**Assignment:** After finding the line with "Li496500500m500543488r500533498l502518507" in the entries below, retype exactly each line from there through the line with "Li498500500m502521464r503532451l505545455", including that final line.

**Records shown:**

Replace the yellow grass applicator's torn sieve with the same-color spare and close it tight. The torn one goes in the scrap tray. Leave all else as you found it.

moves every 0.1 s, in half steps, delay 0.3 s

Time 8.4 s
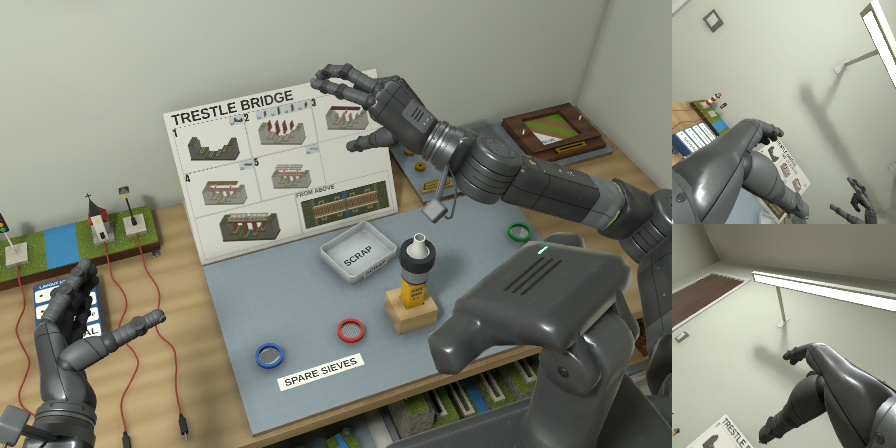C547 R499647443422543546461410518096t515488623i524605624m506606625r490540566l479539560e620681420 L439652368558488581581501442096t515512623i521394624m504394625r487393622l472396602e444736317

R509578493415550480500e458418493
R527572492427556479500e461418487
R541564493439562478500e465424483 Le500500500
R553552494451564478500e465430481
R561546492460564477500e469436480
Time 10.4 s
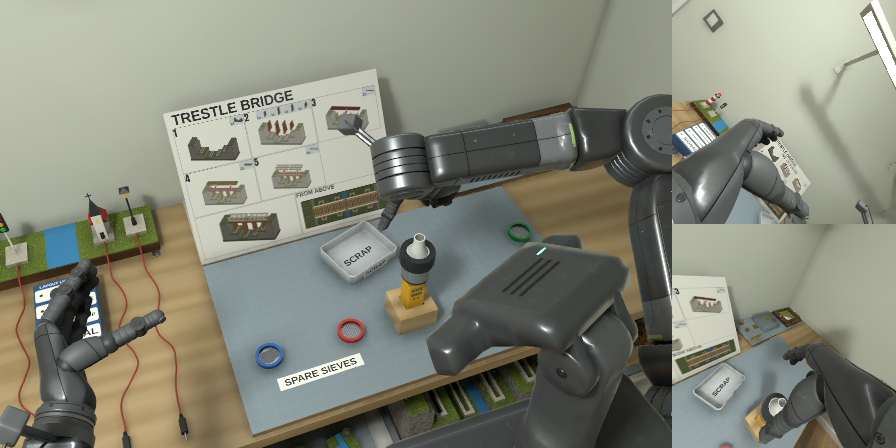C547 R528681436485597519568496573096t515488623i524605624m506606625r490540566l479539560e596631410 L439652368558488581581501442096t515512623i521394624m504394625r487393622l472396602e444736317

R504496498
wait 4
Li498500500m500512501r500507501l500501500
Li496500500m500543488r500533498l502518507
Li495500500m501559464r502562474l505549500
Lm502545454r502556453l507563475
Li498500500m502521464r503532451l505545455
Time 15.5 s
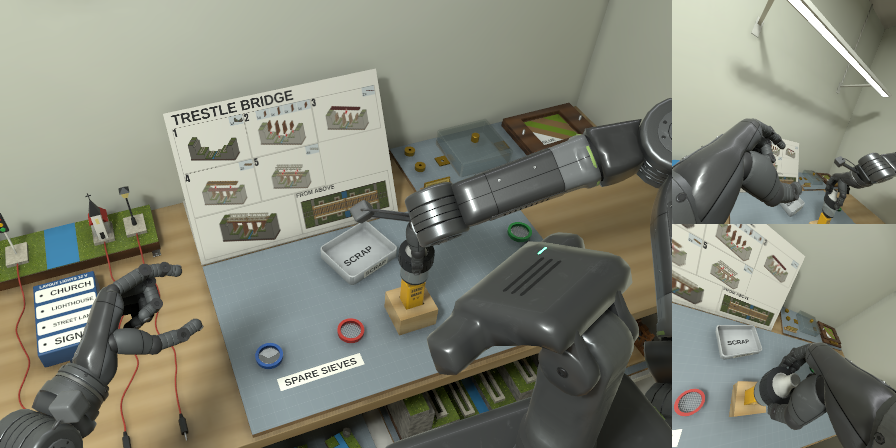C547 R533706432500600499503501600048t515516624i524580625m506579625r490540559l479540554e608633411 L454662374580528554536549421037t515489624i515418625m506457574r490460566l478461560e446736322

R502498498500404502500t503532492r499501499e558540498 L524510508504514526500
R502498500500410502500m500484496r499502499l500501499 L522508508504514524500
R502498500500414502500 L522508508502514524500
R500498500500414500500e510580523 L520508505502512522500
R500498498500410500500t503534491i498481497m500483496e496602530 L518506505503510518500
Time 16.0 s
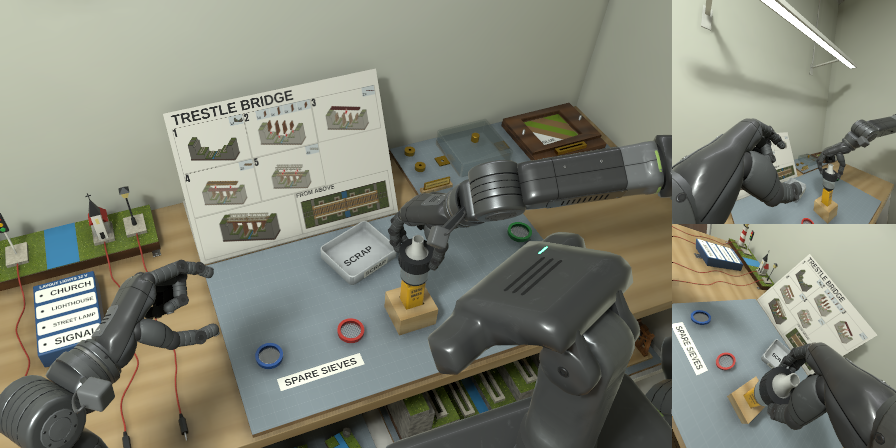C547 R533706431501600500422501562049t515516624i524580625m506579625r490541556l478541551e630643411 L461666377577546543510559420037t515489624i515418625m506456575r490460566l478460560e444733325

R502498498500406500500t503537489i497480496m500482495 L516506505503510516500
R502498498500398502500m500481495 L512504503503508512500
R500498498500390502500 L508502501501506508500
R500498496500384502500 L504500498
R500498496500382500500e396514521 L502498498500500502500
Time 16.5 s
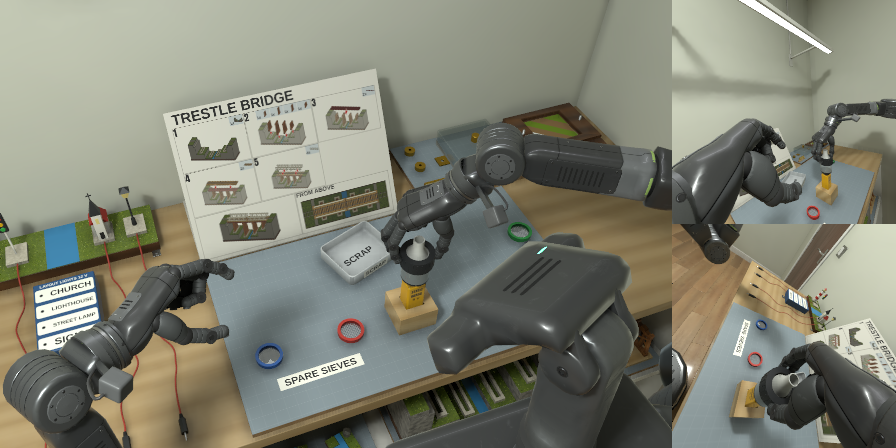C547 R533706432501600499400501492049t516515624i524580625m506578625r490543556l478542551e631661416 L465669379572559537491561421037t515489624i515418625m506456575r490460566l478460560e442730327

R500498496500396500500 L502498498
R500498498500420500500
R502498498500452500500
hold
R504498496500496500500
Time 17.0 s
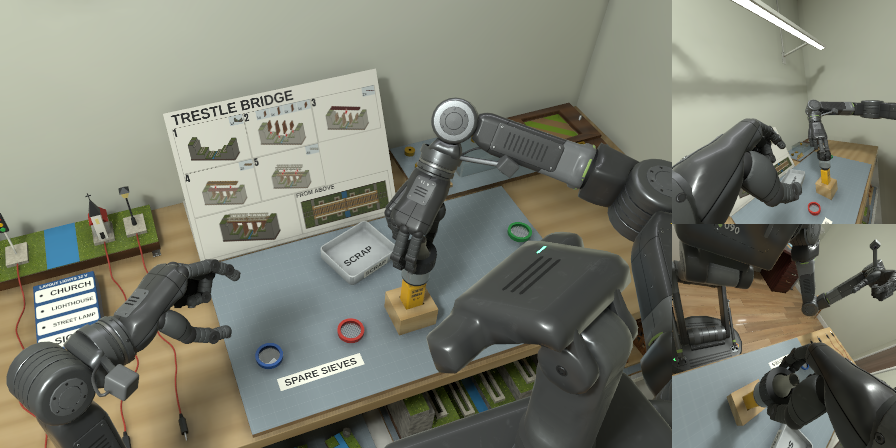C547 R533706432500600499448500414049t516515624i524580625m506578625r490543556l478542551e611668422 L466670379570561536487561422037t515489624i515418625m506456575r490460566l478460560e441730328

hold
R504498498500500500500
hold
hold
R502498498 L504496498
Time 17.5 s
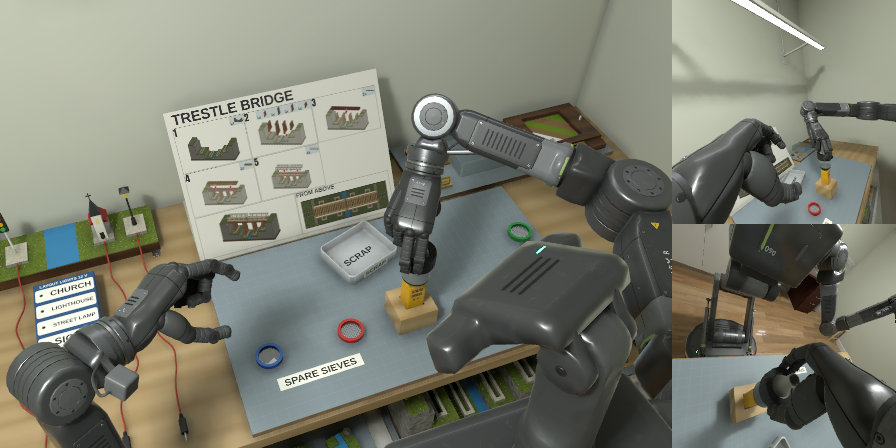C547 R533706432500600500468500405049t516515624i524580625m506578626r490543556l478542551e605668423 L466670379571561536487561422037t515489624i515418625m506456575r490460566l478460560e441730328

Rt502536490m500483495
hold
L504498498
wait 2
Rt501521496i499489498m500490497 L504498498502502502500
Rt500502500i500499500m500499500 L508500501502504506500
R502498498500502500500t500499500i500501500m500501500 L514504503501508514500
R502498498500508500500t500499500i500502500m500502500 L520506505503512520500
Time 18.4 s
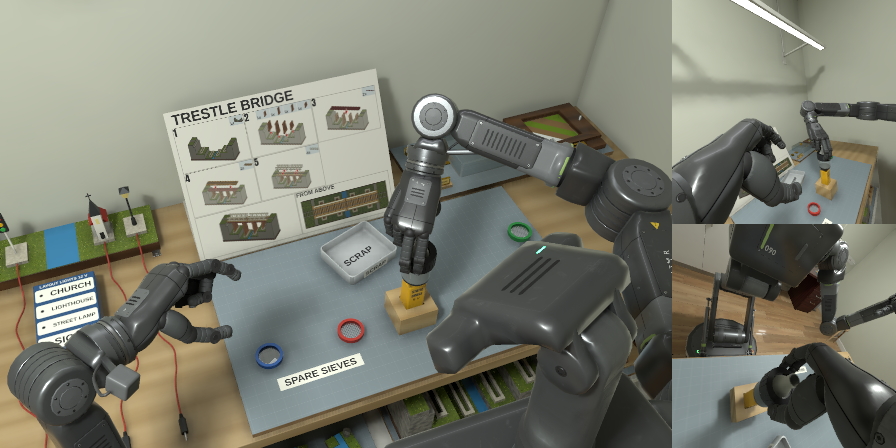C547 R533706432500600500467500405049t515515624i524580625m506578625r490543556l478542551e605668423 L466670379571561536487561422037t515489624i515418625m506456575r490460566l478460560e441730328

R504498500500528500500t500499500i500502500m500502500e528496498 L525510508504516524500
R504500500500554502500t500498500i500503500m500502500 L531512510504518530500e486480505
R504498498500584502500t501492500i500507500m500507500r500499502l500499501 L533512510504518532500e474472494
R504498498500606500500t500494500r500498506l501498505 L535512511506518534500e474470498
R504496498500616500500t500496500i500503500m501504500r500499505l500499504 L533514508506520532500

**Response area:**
Li496500500m500543488r500533498l502518507
Li495500500m501559464r502562474l505549500
Lm502545454r502556453l507563475
Li498500500m502521464r503532451l505545455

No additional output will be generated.